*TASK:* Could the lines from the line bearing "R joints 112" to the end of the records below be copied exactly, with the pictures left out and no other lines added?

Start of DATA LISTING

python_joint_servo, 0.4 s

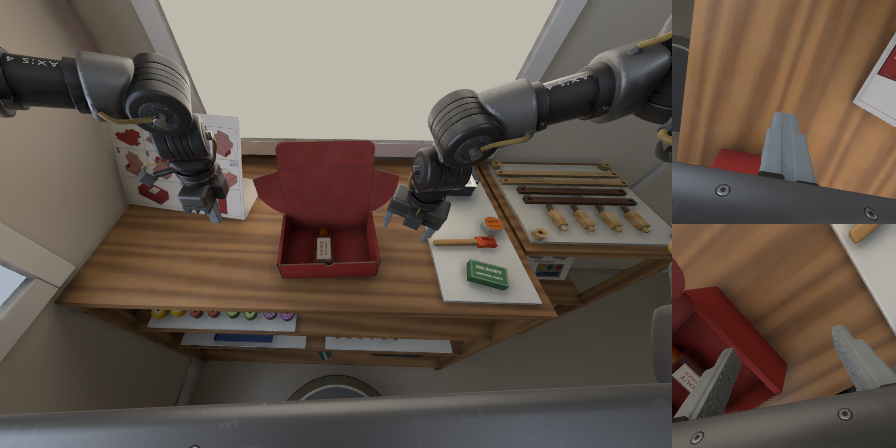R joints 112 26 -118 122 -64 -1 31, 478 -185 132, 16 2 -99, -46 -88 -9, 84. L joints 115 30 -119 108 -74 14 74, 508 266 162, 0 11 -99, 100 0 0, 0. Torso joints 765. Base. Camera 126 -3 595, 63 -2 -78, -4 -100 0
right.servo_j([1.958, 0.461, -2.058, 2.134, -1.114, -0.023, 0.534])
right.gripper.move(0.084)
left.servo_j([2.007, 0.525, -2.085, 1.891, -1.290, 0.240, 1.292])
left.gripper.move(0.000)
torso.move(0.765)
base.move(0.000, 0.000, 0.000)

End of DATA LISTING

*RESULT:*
R joints 112 26 -118 122 -64 -1 31, 478 -185 132, 16 2 -99, -46 -88 -9, 84. L joints 115 30 -119 108 -74 14 74, 508 266 162, 0 11 -99, 100 0 0, 0. Torso joints 765. Base. Camera 126 -3 595, 63 -2 -78, -4 -100 0
right.servo_j([1.958, 0.461, -2.058, 2.134, -1.114, -0.023, 0.534])
right.gripper.move(0.084)
left.servo_j([2.007, 0.525, -2.085, 1.891, -1.290, 0.240, 1.292])
left.gripper.move(0.000)
torso.move(0.765)
base.move(0.000, 0.000, 0.000)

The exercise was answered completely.